Funding Renovations Using Your Home Equity

Funding Renovations Using Your Home Equity

Home Equity Renovations

With house prices on the rise, combined with low inventory and mortgage stress test qualification, an increasing number of Canadians are opting to stay in their current home and renovate by taking advantage of home improvement loans rather than trying to find a new property to meet their needs.

Your home is your greatest asset and renovations can be a great way to increase its value. The question is whether you have the funds to pay for them. As a homeowner, you may be able to tap into the equity you’ve built up in your home to pay for any home improvement projects on your wish list.

Borrowing money for renovations

Home equity is the difference between the current value of your home and the unpaid balance remaining on your mortgage.
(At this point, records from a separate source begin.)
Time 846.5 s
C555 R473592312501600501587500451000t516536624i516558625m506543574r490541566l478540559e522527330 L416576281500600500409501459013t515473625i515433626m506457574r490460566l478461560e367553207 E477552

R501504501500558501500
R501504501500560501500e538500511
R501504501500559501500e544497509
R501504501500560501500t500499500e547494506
Depending on the amount of home equity you have, the total you can expect to borrow is likely much higher than what you could hope to obtain through a personal loan. Typically, the maximum borrowing amount is equal to 80-85% of the appraised value of the home.
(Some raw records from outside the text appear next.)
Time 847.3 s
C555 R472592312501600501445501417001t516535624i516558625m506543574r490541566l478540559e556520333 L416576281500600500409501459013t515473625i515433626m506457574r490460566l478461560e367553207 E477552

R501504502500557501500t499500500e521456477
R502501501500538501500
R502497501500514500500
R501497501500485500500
Given that your home is used as collateral, the equity loan carries less risk and, therefore, lower interest rates than other types of loans. As your mortgage agent, I’ll consult with you about the type of equity loan you should obtain for financing home renovations based on your needs. For instance, a home equity loan will provide you with the funds in a lump-sum payment, whereas a home equity line of credit (HELOC) allows you to draw money on an as-needed basis.

The first step involves identifying the types of renovations you want to undertake, the amount of money you’ll need, whether you need all the money up front or in stages. and how long you anticipate paying off these costs. This will help you decide which type of loan is most suitable.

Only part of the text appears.